Now when other webmasters copy my URLs out of their browser to create a hyperlink back to one of my pages, they always get a URL that is free of query string parameters, so this solution eliminated the split link equity problem and reporting inaccuracies. In the above example my produtpage would now get credit for all 175 back links.
AND for this type of internal tracking, I don't have to include a 301 redirect to eliminate the tracking code from the URL...
Sometimes it's impossible to avoid using query string parameters to pass tracking codes and their values. Query string parameters are appropriate when you want to pass a tracking code from an external site to a page on your site when a consumer clicks on a link on the external site. They are also appropriate if you have to be 100% accurate in counting clicks.
The site I inherited had plenty of these external tracking codes as well. I modified the scripting code described above that handled the internal tracking codes so that it also handles tracking codes passed in from external sites as query string parameters. I modified it so that it first looks to see if the requested URL has tracking codes in the query string. If so it creates a cookie for each of the trackingcode:value pairs, strips them out of the URL, and then 301 redirects to the clean URL. If no tracking codes are found in the URL (which will be the case after they've been logged, stripped from the URL and redirected to the clean URL) then the code checks for tracking cookies. If found they are logged so the web traffic analyzer software can reassociate it with the URL for reporting, and possibly clears the cookie as described above.
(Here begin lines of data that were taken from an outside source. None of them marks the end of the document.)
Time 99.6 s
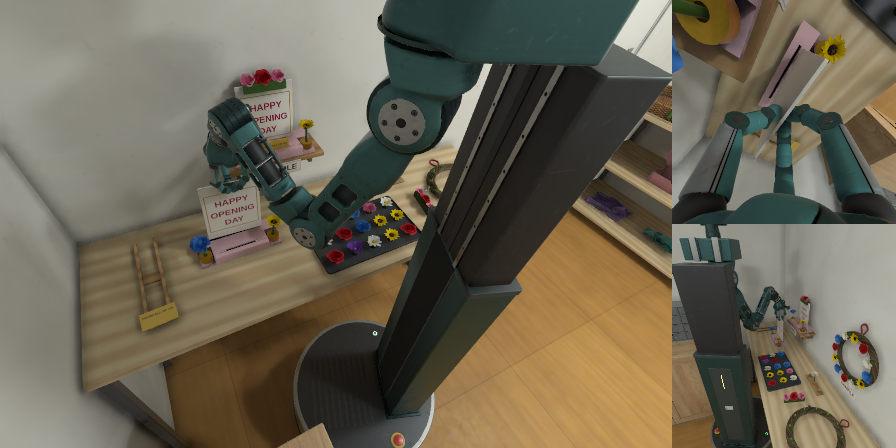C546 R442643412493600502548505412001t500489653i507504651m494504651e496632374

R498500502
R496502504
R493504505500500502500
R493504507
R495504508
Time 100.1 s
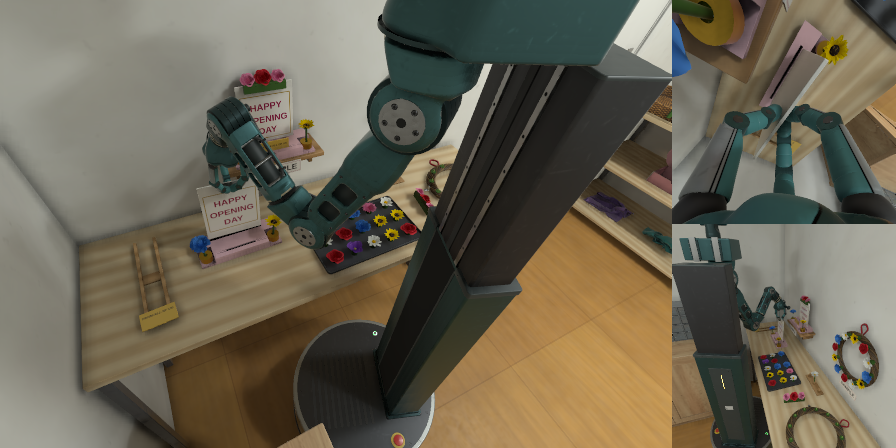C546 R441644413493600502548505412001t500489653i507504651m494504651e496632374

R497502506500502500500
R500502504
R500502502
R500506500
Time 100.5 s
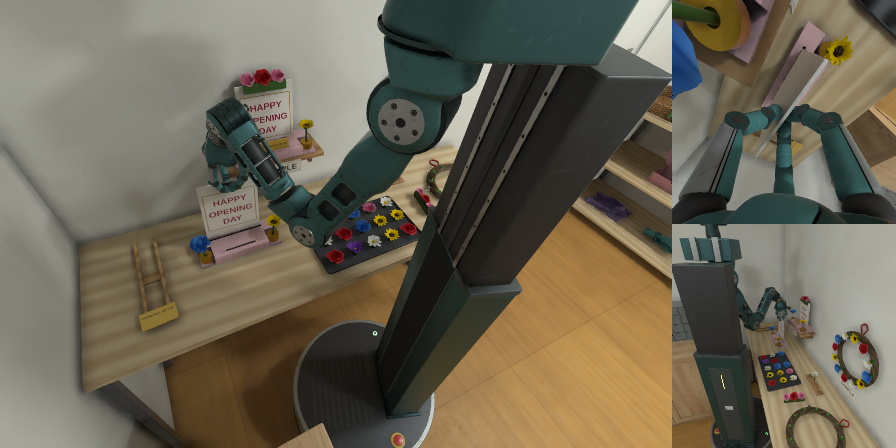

Sorry so long but based on your questions I thought you might want a little detail... ;)
[edited by: ZydoSEO at 6:06 am (utc) on Dec. 5, 2008]
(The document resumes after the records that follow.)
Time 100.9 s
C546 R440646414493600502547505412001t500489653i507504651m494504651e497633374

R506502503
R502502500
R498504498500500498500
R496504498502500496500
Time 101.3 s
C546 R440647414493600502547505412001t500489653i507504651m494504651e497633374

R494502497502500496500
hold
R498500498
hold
Could I ask for you advice?
I have a site with many, many affiliate URL's
for example
www.mydomain.com/?Campaign=abcde
www.mydomain.com/?Campaign=feghi
www.mydomain.com/?Campaign=xyz
I want to maximise the benafit of all the links. Is there benefit from 301 redirecting the URL's with the tracking code to the clean URL?
Or should I use the hash tag approach, eg
www.mydomain.com/#Campaign=abcde
www.mydomain.com/#Campaign=feghi
www.mydomain.com/#Campaign=xyz
Has anyone actually done either of the above? Did it work?
This article says that Google takes into account tracking parameters in URL's: [googlewebmastercentral.blogspot.com...]
and when I google with info:www.mydomain.com/?Campaign=xyz Google lists the clean domain name www.mydomain.com
So, I'd love to hear from you if you've actually addressed this issue for affliate links with tracking paramaters in the URL AND seen a postive benefit.
[webmasterworld.com...]
The question is if Google sees a URL with a unique tracking parameter on an external site as unique?
Example -links from external websites:
www.mydomain.com/?Campaign=abcde
www.mydomain.com/?Campaign=feghi
www.mydomain.com/?Campaign=xyz
Are all these unique as far as Google is conecerned?
Has anyone tested the effect of using hash tags or 301 redirects to optimise external link juice?
canonical tag is only for use on pages within a single site
That's definitely true but it doesn't change my comment. If the TARGET site uses the canonical tag, then no matter what extra parameters are on the LINKING site, the juice that those duplicate urls generate should be combined in Google's back end.
Yes, historically those urls are considered to be different by search engines - they certainly are different technically, and they can serve different content. Google has been working to combine them, but the algo may not always get it right. Giving them explicit instructions
All my URL's from 3rd party sites link to the home page - each contains a tracking parameter, each link shows the same content.
So you're saying that I should add the canonical tag to my home page as this will make sure the search engines recoginise this as the main page, and so pass on all the link juice?